Семья Силаса Журдена жила в небольшом многоквартирном доме в Булони. Мать юного убийцы встретила двух жандармов, закутанная в поношенный светло-сиреневый махровый халат. Это была миниатюрная сорокалетняя женщина. Грязные рыжие волосы стянуты в хвост, темные корни уже отросли, под глазами обозначились черные круги. Глаза у нее были красные, как будто она не спала после трагедии. Прошло десять дней.
От следователей Людивина знала, что мадам Журден вела себя не слишком любезно по отношению к полиции, но со второй матерью все обстояло еще хуже, она была настолько потрясена, что вообще не могла говорить. По телефону Людивина объяснила Линде Журден, что разрабатывает другую версию – о манипуляции и преступном сговоре, поэтому та сразу согласилась с ней встретиться. Для родителей самоубийство ребенка – страшное испытание, но, если в последние минуты жизни он превращается в кровавого убийцу, с этим невозможно смириться. Людивина знала, что, если родителям, обезумевшим от горя, дать надежду на объяснение поступка сына и даже на его мнимое оправдание, она найдет в их лице лучших союзников. При условии, что сама она не ошибается.
Линда Журден привела их с Сеньоном в гостиную, заваленную старыми газетами и бельем для глажки, и подала теплый кофе. В комнате было накурено. Стены и полки комода украшали фотографии Силаса.
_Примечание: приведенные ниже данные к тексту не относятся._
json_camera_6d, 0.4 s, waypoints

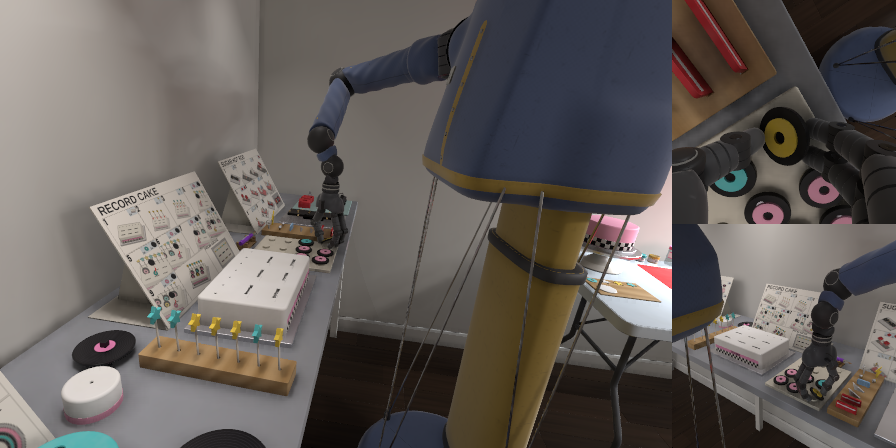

Худой, болезненно бледный мальчик, вампир с золотистыми волосами до плеч, смотрел в объектив с фальшивой улыбкой и отсутствующим взглядом.
Сказав несколько слов соболезнования, Людивина заставила себя перейти к делу:
– У вашего сына был широкий круг общения? Много друзей?
– Кроме Пьера, вы хотите сказать?
Пьер Галинэ был вторым убийцей из скоростного поезда.
– Да.
– Силас был одиночкой. Кроме музыки, книг и Пьера, у него в жизни ничего не было.
Людивина достала фотографию Кевина Бланше, сделанную после ареста:
– Вам знаком этот человек?
– Нет.
– Вы никогда не видели его с вашим сыном?
– Никогда. Он выглядит… необычно, я бы запомнила. Но Силас ни с кем не общался, кроме Пьера. Вы думаете, этот человек мог повлиять на моего сына?
Людивина понимала: она затеяла сомнительную игру. Рассказывать слишком много не хотелось. Если не получится аккуратно изложить гипотезу о манипуляции, все это сегодня же вечером окажется в газетах.